Баконин миновал два «своих» дома. Когда шел возле них, узнавал: вот эти окна – квартира такого-то, вот эти – такого-то… Станционников квартиры, его людей – с Сортировки… Ему вспомнилась квартира Пироговых. Сегодня у них было как-то не ухожено, не прибрано. Не видно хозяйкиного глаза, ее рук. И почему ни вчера вечером, ни сегодня не было дома Златы Георгиевны? Уж сегодня-то, зная, что он, Баконин, придет, она непременно дождалась бы… Зорова сказала о Пирогове: «У него сейчас столько серьезных осложнений». Осложнений. Значит, что-то еще помимо Чистова. Что? У кого узнать?

Улица выводила к путям Сортировки. Баконин поднялся в рубку маневрового диспетчера и позвонил в локомотивное депо, в экспериментальный цех. Он не сомневался: хоть и выходной, в экспериментальном кто-нибудь есть. У Пирогова работали такие же, как и он, одержимые.

Трубку взял один из конструкторов. Рассказал, что со Златой Георгиевной.

– Еду туда, – сказал Баконин.

– В больницу?

– Куда же еще.

– Вот это верно. Прижмите врачей: какого дьявола темнят!

IV

Ему не удалось повидать Злату Георгиевну. Конструктор из экспериментального забыл о карантине. Но, наверное, дежурный врач в виде исключения разрешил бы пустить Баконина в палату, если бы не случилось непредвиденное. Дежурила как раз тот врач, на попечении которой была больная Пирогова. Баконин попросил вызвать врача.

Они прошли в одну из комнат приемного отделения. Врач указала Баконину на стул. Сама она села напротив на шаткую кушетку.

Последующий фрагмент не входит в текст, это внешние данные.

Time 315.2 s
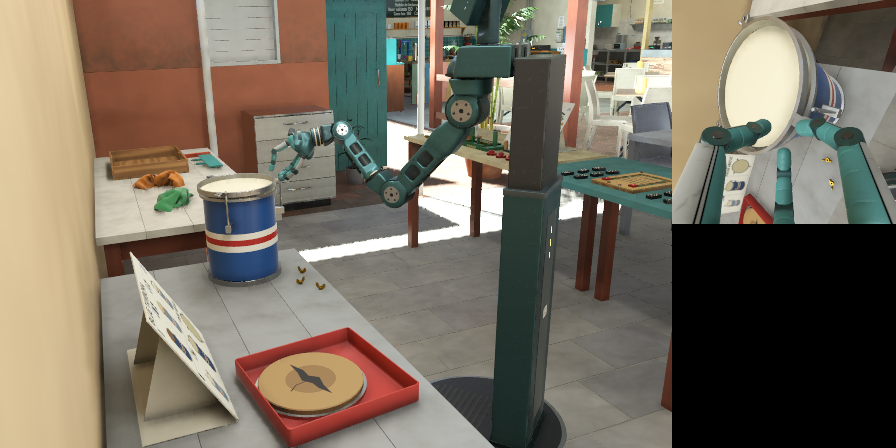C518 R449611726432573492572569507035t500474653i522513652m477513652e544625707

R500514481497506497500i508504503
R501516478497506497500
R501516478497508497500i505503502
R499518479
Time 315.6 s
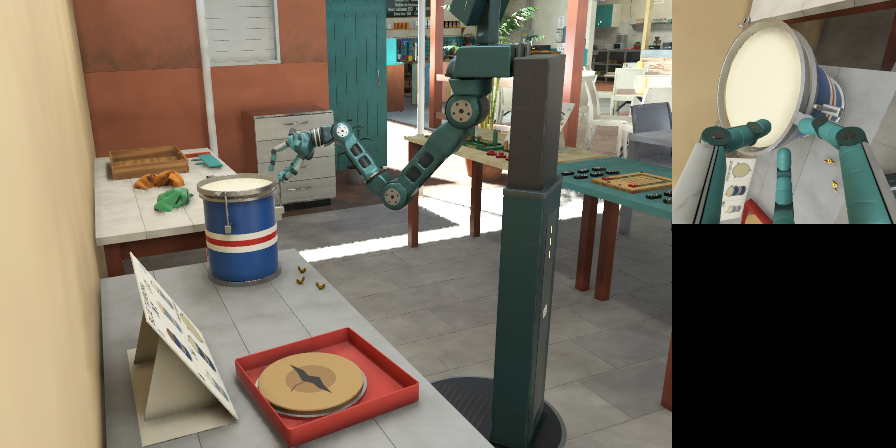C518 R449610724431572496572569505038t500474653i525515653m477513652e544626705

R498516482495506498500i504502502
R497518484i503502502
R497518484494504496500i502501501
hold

– Картина в общем-то ясна, но мы еще не делали пункцию.

– Для чего пункция, если картина ясна?

– Для чего? – Она улыбнулась снисходительно, опустила руки в карманы коротенького изящного халатика. – Чтобы полностью убедиться.

– Так делайте!

– Сделаем.

– Когда к вам поступила Пирогова?

– Ну… сначала она была в терапевтическом отделении.

– А сколько времени она у вас, в хирургическом?

Врач выпрямилась:

– Послушайте!..

– Черт побери, а если вы ошибаетесь? Человек убежден, что у него рак, человек сражен, убит, а у него не рак.

– В данном случае это исключено. Уверяю вас!

– Спасибо! Но уверения – это… Почему вы тянете? Мне кажется, нужен фактический материал.

Врач все более не нравилась ему: молода, похоже, излишне самонадеянна, к тому же весьма занята собой. Баконин, очевидно, проникся бы еще большим недоверием к ней, знай он, что врач эта с Ручьевым прощалась – ее пригласили в областной центр, в институт. Пункцию больной Пироговой она откладывала, потому что была загружена и увлечена несколько более важными для нее, кандидата наук, делами. Впрочем, она действительно не сомневалась в диагнозе.

Поднявшись с кушетки, сказала холодно:

– Фактического материала достаточно.

Баконин тоже встал. Не из вежливости и не оттого, что считал разговор оконченным.

– Когда вы сделаете пункцию?

– На той неделе.

– Вы можете сказать точнее?

– Не могу.

– Я должен уехать. Я прошу вас, сделайте сегодня, завтра!

– Сегодня в операционной нет персонала. Завтра его тоже не будет – воскресенье.

– Сделайте завтра! Вы же явно затянули. Исправьте ошибку! Иначе я подниму всех здесь, в Ручьеве.

– Пожалуйста, поднимайте.

– Я хотел бы повидаться с больной.

– У нас строгий карантин.

Она вышла.

Баконин позвонил Веденееву по автомату возле больницы. Было вполне логичным просить вмешаться именно нода: Злата Георгиевна не только жена уважаемого на железнодорожном узле человека, но и сама железнодорожница. Оказалось, что «папа» на линии и что будет поздно вечером. Да хоть бы и ночью, думал Баконин. Подниму и ночью.

Ах, Пирогов, Пирогов! Какой жестокий узел завязался!.. Из Ручьева он, конечно, пока никуда.

И эта неизвестность со Златой Георгиевной. Ничего нет хуже неизвестности. А Веденеев будет только вечером или даже ночью. Ждать – вот чего Баконин не только не любил, но и не умел, не мог.

Он остановил такси, поехал в отделение дороги и там с помощью диспетчеров нашел на линии Веденеева.